Monday, April 30, 2012

 

Page 1

 

Vote Set on Nguyen’s Nomination to Ninth Circuit

 

By KENNETH OFGANG, Staff Writer

 

A vote on the nomination of U.S. District Judge Jacqueline Nguyen of the Central District of California to the Ninth U.S. Circuit Court of Appeals has been scheduled for next Monday.

Nguyen and two other of President Obama’s judicial nominees, who will be voted on the same day, are the latest beneficiaries of a bipartisan agreement to give confirmation votes to more than a dozen potential appointees who have been approved by the Judiciary Committee but whose confirmations have been stuck for months.

The nominations of Nguyen and district court nominees Kristine Gerhard Baker and John Z. Lee will be debated together and then voted on in that order. The debate is now set for 4:30 p.m. Eastern time next Monday, under a unanimous consent agreement announced Thursday.

Other Nominees

Baker, a management-side labor lawyer with a Little Rock firm, has been nominated to the U.S. District Court for the Eastern District of Arkansas.

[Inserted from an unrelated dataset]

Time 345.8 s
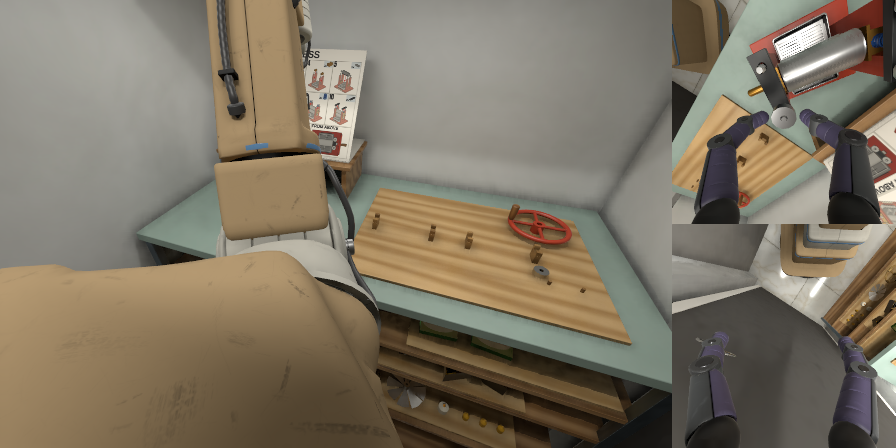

Lee, who has been nominated for a seat on the U.S. District Court for the Northern District of Illinois, is a partner in a Chicago firm, handling complex federal litigation. after having begun his career in the Justice Department’s Environmental and Natural Resources Division.

Judiciary Chairman Patrick Leahy, D-Vt., said in remarks that appeared in the Congressional Record that “the Senate is still only considering judicial nominations that should have been confirmed last year.” He castigated Republicans, as he has in the past, for what he called a “devastating development”—delays in confirmation of Obama nominees well beyond those of prior presidents’ selections.

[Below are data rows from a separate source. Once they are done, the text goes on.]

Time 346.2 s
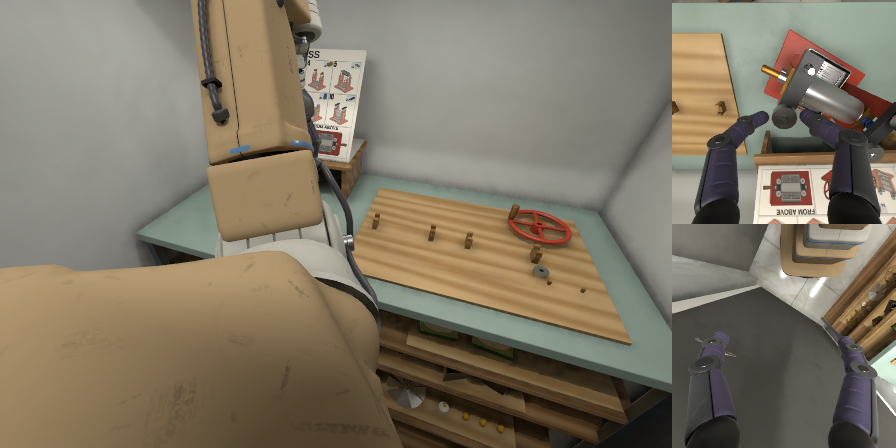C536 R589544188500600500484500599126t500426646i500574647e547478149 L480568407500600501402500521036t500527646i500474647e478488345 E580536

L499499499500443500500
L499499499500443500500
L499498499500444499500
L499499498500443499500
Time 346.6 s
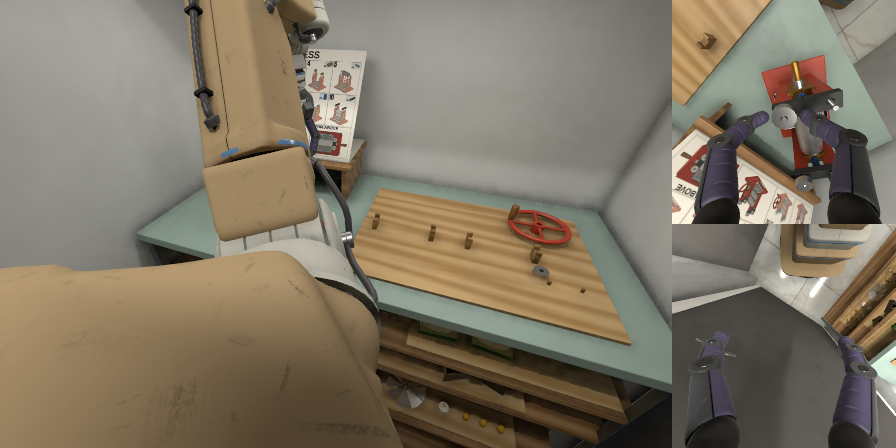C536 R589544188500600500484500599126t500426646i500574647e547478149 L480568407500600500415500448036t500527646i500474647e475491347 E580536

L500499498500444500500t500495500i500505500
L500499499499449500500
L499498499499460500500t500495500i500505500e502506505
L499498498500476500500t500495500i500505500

Among 19 committee-approved nominees awaiting floor action are two Ninth Circuit choices, Los Angeles attorney Paul Watford and Arizona Supreme Court Justice Michael Hurwitz. Two district court nominees from Texas, Gregg Jeffrey Costa and David Campos Guaderrama, were confirmed yesterday.

Costa was the lead prosecutor in the case against recently convicted swindler Robert Alan Stanford.

Born in Vietnam

Nguyen, who was approved by the Judiciary Committee last year in an unopposed voice vote, was born in Dalat, Vietnam. In 1975, at the age of 10, she fled the country with her family and they were placed in a refugee camp in Camp Pendleton, Calif.

After several months of living in a tent, her family settled in the Los Angeles area. She went on to graduate from Occidental College in 1987, and earn a law degree from UCLA in 1991.

After joining the State Bar, Nguyen began her legal career as a litigation associate with the law firm of Musick, Peeler & Garrett from 1991 to 1994.

Nguyen then moved to the U.S. Attorney’s Office and served in the Public Corruption and Go­vernment Fraud Section. Her job included overseeing Department of Defense fraud prosecutions.

Bar President

She helped found and was president of the Asian Pacific Ame­rican Bar Association and was a board member of the Women Law­yers Association of Los Angeles.

In 2002, Nguyen was tapped for the Los Angeles Superior Court  in 2002 by then-Gov. Gray Davis and Obama appointed her to the federal bench seven years later.